Deep in a field of rape seed. This is a suberb standing stone and one which I [PB] think has a lot more occult history known of it than described here. It is first illustrated and named on a local map of the region in 1743 CE, and has fortunately managed to escape the intense agricultural ravages endemic to this part of the country. This impressive weather-worn eight-foot tall standing stone stands aloft in the centre of a field due west of the road between Chalford Green and Dean.

In local folklore and some earlier archaeologists, the Hawk Stone formed an integral part of a stone circle here, but there is little known evidence to substantiate this. In Thorn Graves' (1980) dowsing experiments at the Rollright circle, he found what he described as an 'overground' linking the Circle to the Hawk Stone, but no other connecting sites are known along this line. Interestingly one legend surrounding the monolith tells how this monolith was thrown, or dragged, across the land by a old witch or hag, though we are not told from where- a motif found in connection with spirit lines across the country.

In Corbett's History of Spelsbury (1962) the author some of the folklore spoken of our holed Hawk Stone by one Mr Caleb Lainchbury who "said the cleft at the top of the Hawk Stone at Dean was supposed to of been made by the chains of the witches who were tied to it and burnt. As witches seem to have been extremely rare in Oxfordshire it cannot have been a very common practise to burn them at Dean; but there may indeed have been some kind of fire ceremonies near the stone. In name, Hawk stone may come from a fancied resemblence to a Hawk, or because there very often are hawks hovering over those upland fields: or it may simply be a corruption of 'Hoar' meaning old.

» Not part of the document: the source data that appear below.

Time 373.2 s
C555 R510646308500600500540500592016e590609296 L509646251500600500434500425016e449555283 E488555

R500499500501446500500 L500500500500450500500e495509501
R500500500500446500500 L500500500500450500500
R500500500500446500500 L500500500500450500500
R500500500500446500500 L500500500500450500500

In pagan Celtic Britain hawks played a not inconsiderable part in their shamanic lore and,according to Ross [1967] were "malevolent birds". This evidently important and visually impressive monolith plays a substantial part in an incredibly precise alignment (ley) running roughly east-west across the landscape. At first I [TW] thought it to have gone unnoticed but later we later found a reference to the same alignment in an early copy of The Ley Hunter [Cooper 1979]. It links up with other important megalithic sites, such as the Hoar Stones at Enstone, Buswell's thicket, and the ancient Sarsden Cross . To all lovers of megalithic sites, we highly recommend a visit here!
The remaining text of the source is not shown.